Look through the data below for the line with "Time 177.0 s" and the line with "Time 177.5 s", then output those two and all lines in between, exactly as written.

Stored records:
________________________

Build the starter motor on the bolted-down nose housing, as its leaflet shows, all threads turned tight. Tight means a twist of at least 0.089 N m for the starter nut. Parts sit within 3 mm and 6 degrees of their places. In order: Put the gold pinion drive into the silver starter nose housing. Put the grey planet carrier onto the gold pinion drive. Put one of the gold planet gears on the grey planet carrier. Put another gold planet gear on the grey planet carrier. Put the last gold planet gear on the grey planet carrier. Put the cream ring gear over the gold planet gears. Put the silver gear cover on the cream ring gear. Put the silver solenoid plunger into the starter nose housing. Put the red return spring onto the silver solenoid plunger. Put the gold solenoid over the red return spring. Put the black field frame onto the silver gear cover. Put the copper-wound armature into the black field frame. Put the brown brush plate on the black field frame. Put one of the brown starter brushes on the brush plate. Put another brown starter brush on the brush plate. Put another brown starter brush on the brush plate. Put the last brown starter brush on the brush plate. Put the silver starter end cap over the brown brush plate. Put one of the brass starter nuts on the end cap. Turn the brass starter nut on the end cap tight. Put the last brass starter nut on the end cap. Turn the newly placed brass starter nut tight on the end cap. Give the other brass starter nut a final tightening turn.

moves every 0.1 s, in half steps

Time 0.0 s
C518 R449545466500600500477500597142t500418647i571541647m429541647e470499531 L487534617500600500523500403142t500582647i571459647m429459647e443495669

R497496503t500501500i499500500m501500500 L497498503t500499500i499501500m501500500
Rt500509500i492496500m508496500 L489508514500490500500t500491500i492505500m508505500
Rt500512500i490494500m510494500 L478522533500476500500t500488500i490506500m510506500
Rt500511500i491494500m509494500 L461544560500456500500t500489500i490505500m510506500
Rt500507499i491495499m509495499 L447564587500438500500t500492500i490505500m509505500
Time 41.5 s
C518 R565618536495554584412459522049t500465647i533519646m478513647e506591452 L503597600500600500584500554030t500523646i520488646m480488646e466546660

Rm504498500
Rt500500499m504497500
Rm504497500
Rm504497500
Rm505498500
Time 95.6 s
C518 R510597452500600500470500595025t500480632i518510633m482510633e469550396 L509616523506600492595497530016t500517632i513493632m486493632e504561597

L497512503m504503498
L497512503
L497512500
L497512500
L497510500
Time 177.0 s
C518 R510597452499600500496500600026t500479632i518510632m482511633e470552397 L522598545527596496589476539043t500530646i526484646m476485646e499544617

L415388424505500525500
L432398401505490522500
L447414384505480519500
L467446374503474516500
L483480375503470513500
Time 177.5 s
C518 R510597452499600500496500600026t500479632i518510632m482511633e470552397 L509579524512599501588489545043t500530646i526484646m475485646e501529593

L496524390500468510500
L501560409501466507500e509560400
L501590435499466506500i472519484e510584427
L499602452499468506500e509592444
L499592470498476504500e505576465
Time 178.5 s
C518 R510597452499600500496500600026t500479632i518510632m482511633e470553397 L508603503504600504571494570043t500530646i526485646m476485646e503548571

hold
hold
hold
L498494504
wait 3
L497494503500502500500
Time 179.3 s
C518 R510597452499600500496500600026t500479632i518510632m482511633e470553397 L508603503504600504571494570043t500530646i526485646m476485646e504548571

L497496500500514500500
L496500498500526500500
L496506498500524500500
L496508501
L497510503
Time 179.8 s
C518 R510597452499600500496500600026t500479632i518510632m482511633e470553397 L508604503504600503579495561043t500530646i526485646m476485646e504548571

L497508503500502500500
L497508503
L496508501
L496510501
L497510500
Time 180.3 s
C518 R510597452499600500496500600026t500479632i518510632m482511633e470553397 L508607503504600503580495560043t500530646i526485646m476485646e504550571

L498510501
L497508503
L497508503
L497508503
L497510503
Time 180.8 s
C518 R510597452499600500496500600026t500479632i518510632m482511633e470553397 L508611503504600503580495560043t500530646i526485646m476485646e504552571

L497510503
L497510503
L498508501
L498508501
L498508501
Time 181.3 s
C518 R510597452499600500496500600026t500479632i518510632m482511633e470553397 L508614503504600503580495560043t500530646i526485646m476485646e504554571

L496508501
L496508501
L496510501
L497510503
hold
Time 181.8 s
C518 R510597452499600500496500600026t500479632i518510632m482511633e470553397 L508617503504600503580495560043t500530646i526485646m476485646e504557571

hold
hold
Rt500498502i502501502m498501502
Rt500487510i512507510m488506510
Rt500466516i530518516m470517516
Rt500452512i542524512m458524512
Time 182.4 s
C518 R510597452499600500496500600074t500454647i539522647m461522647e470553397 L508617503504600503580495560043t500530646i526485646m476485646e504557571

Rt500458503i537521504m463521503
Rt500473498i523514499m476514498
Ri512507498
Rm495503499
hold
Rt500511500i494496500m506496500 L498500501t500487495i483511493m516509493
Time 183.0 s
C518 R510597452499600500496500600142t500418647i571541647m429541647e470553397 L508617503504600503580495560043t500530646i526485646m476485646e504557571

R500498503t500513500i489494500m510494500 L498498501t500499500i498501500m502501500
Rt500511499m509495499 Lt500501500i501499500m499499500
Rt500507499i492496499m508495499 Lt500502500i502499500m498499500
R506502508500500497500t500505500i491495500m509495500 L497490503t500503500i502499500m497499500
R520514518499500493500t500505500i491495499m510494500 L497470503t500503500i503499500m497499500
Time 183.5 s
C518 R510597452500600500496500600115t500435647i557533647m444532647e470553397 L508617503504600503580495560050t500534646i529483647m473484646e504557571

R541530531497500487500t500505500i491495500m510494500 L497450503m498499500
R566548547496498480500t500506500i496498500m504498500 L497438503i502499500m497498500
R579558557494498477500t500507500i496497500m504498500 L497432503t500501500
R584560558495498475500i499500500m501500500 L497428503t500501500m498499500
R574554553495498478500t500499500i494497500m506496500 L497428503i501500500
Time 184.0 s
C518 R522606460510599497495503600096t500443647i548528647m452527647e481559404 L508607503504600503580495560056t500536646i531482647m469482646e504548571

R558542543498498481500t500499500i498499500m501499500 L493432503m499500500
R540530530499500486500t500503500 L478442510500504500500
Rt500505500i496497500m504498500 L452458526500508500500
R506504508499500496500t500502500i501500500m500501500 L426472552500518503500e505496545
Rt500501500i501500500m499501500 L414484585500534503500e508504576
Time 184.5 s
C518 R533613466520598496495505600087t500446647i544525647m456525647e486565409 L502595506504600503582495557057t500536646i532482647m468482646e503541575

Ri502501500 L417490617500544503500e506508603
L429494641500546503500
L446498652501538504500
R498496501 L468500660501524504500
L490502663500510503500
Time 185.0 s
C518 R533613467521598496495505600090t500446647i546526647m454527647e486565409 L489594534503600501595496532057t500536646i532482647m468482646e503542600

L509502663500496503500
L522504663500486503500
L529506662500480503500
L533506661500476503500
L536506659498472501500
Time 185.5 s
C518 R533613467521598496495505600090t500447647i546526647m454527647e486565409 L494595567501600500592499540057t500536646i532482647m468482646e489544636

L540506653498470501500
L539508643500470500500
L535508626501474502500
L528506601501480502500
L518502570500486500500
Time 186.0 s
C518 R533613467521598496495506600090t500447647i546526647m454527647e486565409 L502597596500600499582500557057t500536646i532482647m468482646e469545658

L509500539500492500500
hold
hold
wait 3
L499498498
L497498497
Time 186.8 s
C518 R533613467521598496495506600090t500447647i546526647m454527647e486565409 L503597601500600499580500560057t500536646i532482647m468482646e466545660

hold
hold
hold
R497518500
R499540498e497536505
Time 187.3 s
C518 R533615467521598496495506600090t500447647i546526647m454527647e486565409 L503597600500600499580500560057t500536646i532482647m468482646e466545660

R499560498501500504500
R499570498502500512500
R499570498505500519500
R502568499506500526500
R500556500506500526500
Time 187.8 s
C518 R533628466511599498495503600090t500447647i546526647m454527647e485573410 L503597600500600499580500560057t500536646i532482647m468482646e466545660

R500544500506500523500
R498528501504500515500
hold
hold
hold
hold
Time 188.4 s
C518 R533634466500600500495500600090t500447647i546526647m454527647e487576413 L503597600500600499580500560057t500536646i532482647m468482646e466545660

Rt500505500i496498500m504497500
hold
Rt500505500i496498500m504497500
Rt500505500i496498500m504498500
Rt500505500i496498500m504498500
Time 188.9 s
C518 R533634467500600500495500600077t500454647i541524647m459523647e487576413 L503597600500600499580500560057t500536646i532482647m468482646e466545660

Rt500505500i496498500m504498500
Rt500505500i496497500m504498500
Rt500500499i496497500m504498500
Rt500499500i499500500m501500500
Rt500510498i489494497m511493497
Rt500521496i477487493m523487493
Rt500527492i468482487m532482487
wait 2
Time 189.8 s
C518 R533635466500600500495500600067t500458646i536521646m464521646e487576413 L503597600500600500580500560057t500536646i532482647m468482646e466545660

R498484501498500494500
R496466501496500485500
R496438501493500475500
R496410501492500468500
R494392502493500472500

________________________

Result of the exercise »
Time 177.0 s
C518 R510597452499600500496500600026t500479632i518510632m482511633e470552397 L522598545527596496589476539043t500530646i526484646m476485646e499544617

L415388424505500525500
L432398401505490522500
L447414384505480519500
L467446374503474516500
L483480375503470513500
Time 177.5 s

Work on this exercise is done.